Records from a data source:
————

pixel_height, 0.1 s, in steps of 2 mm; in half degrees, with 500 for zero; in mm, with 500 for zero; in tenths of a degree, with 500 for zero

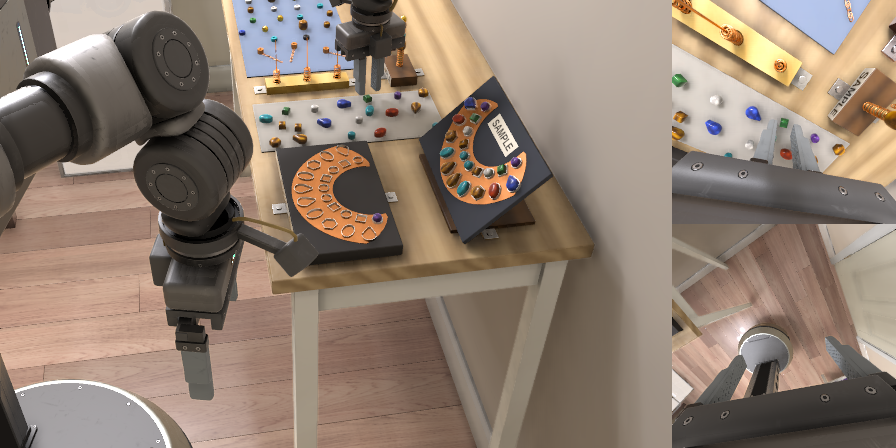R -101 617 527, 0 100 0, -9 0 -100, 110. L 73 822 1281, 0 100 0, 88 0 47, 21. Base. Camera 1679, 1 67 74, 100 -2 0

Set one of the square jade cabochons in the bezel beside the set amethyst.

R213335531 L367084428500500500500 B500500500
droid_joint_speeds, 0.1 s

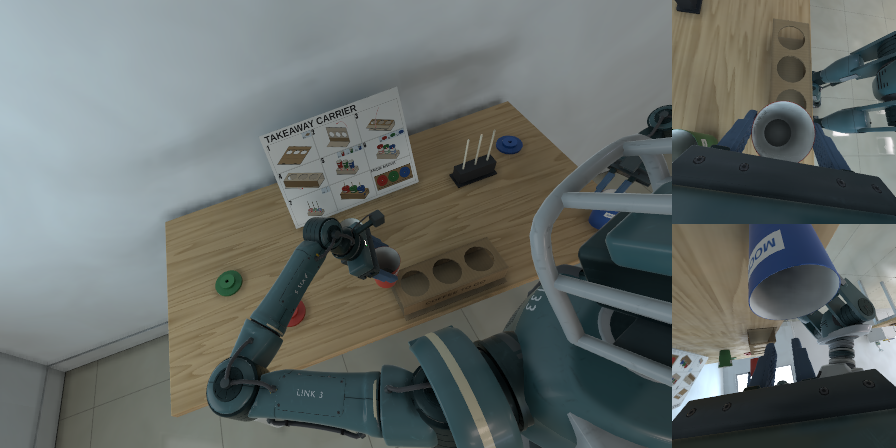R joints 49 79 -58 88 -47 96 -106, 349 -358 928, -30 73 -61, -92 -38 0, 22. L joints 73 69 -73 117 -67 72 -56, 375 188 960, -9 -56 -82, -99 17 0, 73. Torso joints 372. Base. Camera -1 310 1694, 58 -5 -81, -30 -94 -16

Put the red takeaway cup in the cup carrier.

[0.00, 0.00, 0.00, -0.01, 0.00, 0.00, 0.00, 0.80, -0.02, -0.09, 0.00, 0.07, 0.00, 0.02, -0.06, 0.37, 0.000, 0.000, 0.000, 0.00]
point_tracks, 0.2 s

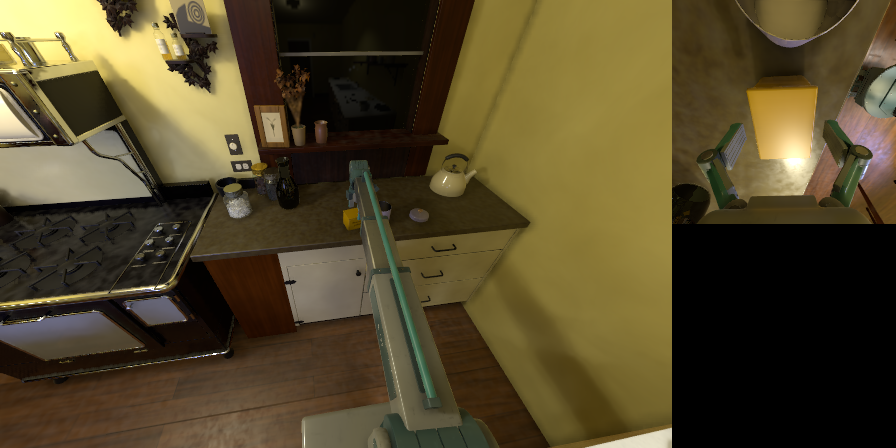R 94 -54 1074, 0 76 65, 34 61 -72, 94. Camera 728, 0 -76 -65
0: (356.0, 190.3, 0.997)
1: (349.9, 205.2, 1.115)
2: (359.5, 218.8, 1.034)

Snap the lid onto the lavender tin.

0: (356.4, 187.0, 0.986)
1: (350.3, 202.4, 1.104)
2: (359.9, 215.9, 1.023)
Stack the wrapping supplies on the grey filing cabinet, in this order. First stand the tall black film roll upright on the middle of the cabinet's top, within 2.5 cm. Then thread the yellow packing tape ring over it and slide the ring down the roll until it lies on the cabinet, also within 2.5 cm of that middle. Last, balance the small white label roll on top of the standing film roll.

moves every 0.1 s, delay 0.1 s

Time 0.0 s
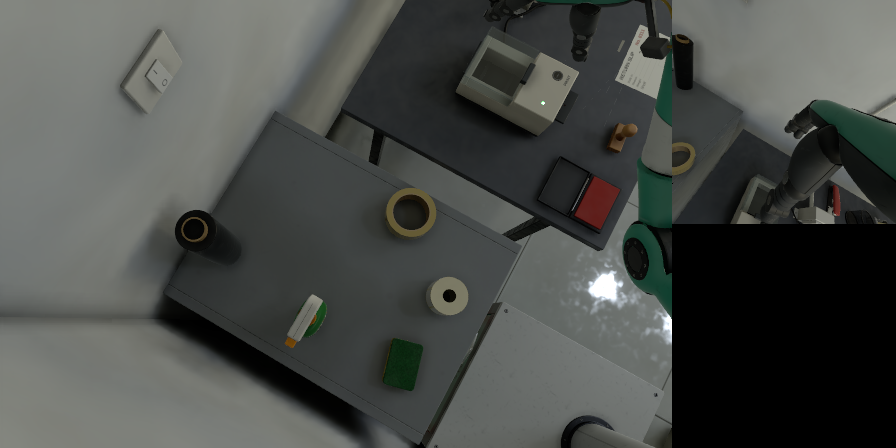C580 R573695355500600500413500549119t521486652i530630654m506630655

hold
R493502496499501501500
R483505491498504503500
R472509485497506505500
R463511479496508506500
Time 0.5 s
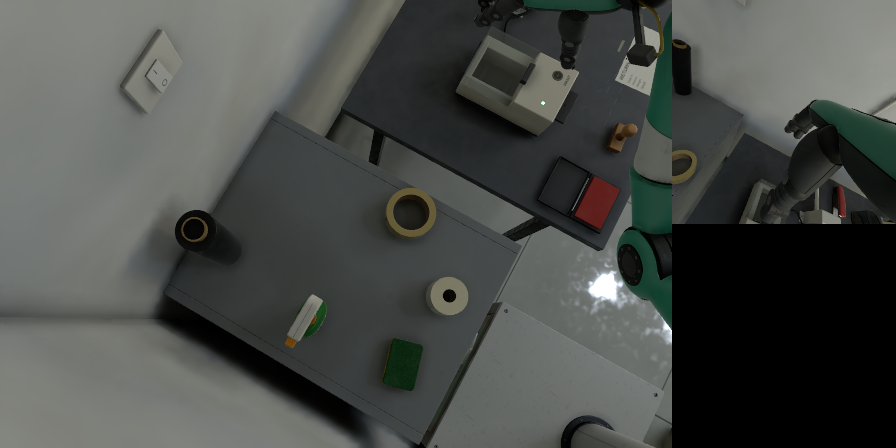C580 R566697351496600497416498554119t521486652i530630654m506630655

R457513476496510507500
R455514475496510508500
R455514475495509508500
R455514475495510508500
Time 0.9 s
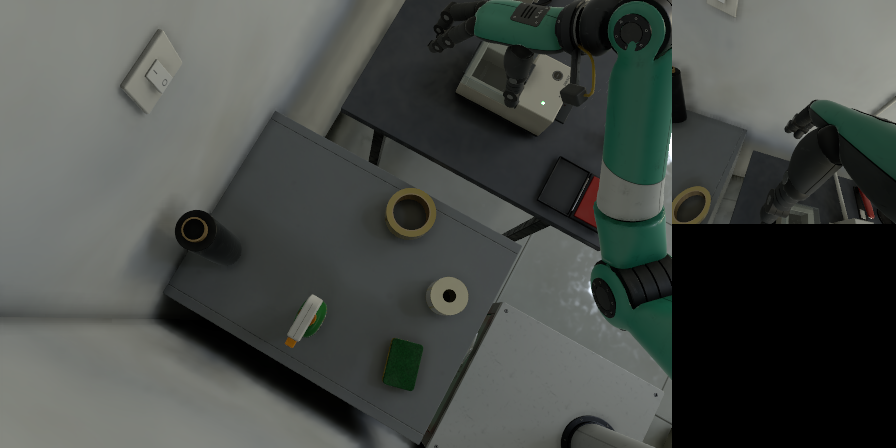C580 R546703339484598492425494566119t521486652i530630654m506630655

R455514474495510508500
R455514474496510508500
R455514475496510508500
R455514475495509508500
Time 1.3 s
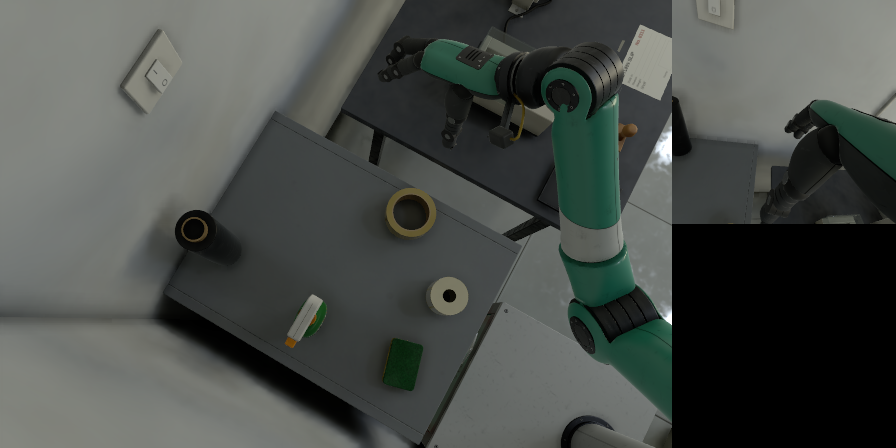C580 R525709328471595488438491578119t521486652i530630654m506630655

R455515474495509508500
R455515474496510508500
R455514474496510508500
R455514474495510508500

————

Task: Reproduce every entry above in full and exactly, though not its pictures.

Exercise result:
pixel_height, 0.1 s, in steps of 2 mm; in half degrees, with 500 for zero; in mm, with 500 for zero; in tenths of a degree, with 500 for zero

R -101 617 527, 0 100 0, -9 0 -100, 110. L 73 822 1281, 0 100 0, 88 0 47, 21. Base. Camera 1679, 1 67 74, 100 -2 0

Set one of the square jade cabochons in the bezel beside the set amethyst.

R213335531 L367084428500500500500 B500500500
droid_joint_speeds, 0.1 s

R joints 49 79 -58 88 -47 96 -106, 349 -358 928, -30 73 -61, -92 -38 0, 22. L joints 73 69 -73 117 -67 72 -56, 375 188 960, -9 -56 -82, -99 17 0, 73. Torso joints 372. Base. Camera -1 310 1694, 58 -5 -81, -30 -94 -16

Put the red takeaway cup in the cup carrier.

[0.00, 0.00, 0.00, -0.01, 0.00, 0.00, 0.00, 0.80, -0.02, -0.09, 0.00, 0.07, 0.00, 0.02, -0.06, 0.37, 0.000, 0.000, 0.000, 0.00]
point_tracks, 0.2 s

R 94 -54 1074, 0 76 65, 34 61 -72, 94. Camera 728, 0 -76 -65
0: (356.0, 190.3, 0.997)
1: (349.9, 205.2, 1.115)
2: (359.5, 218.8, 1.034)

Snap the lid onto the lavender tin.

0: (356.4, 187.0, 0.986)
1: (350.3, 202.4, 1.104)
2: (359.9, 215.9, 1.023)
Stack the wrapping supplies on the grey filing cabinet, in this order. First stand the tall black film roll upright on the middle of the cabinet's top, within 2.5 cm. Then thread the yellow packing tape ring over it and slide the ring down the roll until it lies on the cabinet, also within 2.5 cm of that middle. Last, balance the small white label roll on top of the standing film roll.

moves every 0.1 s, delay 0.1 s

Time 0.0 s
C580 R573695355500600500413500549119t521486652i530630654m506630655

hold
R493502496499501501500
R483505491498504503500
R472509485497506505500
R463511479496508506500
Time 0.5 s
C580 R566697351496600497416498554119t521486652i530630654m506630655

R457513476496510507500
R455514475496510508500
R455514475495509508500
R455514475495510508500
Time 0.9 s
C580 R546703339484598492425494566119t521486652i530630654m506630655

R455514474495510508500
R455514474496510508500
R455514475496510508500
R455514475495509508500
Time 1.3 s
C580 R525709328471595488438491578119t521486652i530630654m506630655

R455515474495509508500
R455515474496510508500
R455514474496510508500
R455514474495510508500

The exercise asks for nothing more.